Automated workflows in Parle are built using three main components: triggers, actions, and conditions. These elements work together to automate your communication and engagement strategies.
Triggers
Triggers are the starting points for your workflows. When a specified event occurs, the workflow begins. Parle offers two types of triggers:
- Parle-Managed Triggers: These triggers are based on data the system automatically collects and analyzes. Examples include a user’s status changing to “CHURNING,” a user beginning to “slip” (indicating disengagement), or a user being identified for the first time. The first-time user trigger is particularly useful for initiating onboarding sequences.
- User-Controlled Triggers: These triggers are activated by specific data you send to Parle. For instance, you can start a workflow when a new tag is applied to a user’s profile, or when a user meets a specific product usage filter, such as not performing a certain action in the last 21 days.
A single trigger can initiate multiple automation workflows simultaneously.
Actions
Actions are the tasks Parle executes at a specific step within a workflow. Actions are diverse and can include:
- Sending emails or in-app messages.
- Updating user tags.
- Enrolling users in a feature flag (turning a feature on or off for them).
It’s recommended to create your individual actions (e.g., specific email content, in-app messages) before you begin building your workflow. This approach streamlines the workflow creation process when adding steps.

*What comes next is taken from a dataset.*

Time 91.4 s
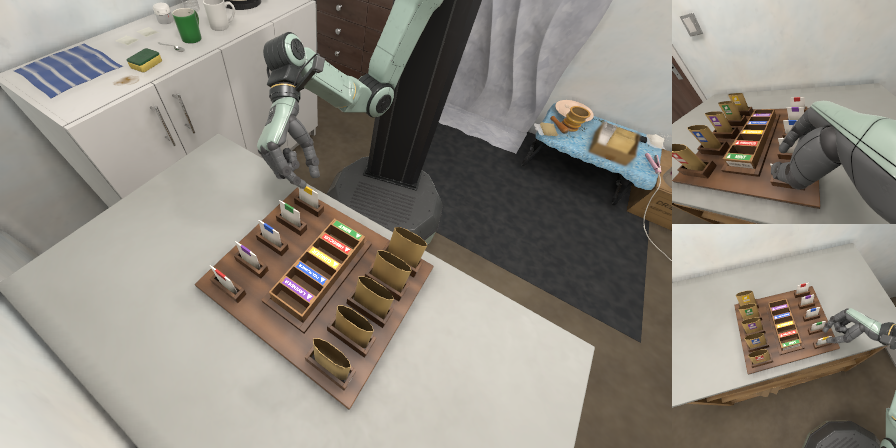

To add a new step to your workflow, click the "+" button at the bottom of the last workflow node.
Parle also includes a special “Delay” action, which pauses the workflow’s execution for a specified duration (hours, days, weeks, or months).
Conditions
Conditions allow you to create precise branching logic within your workflow, based on criteria related to user identification data or tracked user behavior within your application.
Conditions can range from simple checks, such as “does this user have this tag?”, to more complex evaluations, like “did this user perform action X within Y timespan?”.
When you add a condition, two new nodes will appear below it: the left path represents the “true” outcome, and the right path represents the “false” outcome. You can continue to build out each branch independently, even adding more conditions to create sub-branches.
Deleting a condition’s “true” or “false” branch will delete the entire condition node and its corresponding paths. Think of a condition as a three-node unit (the condition itself and its two branches); deleting any one part of this unit will remove the other two.
Important Considerations
- Ensure the workflow is marked as enabled for it to start running.
- All workflow changes are auto-saved.
- Individual workflow nodes can be edited at any time.
- Deleting a node will also delete all its child nodes (any subsequent steps in that branch).
- You must explicitly define whether a user can re-enter the same workflow multiple times.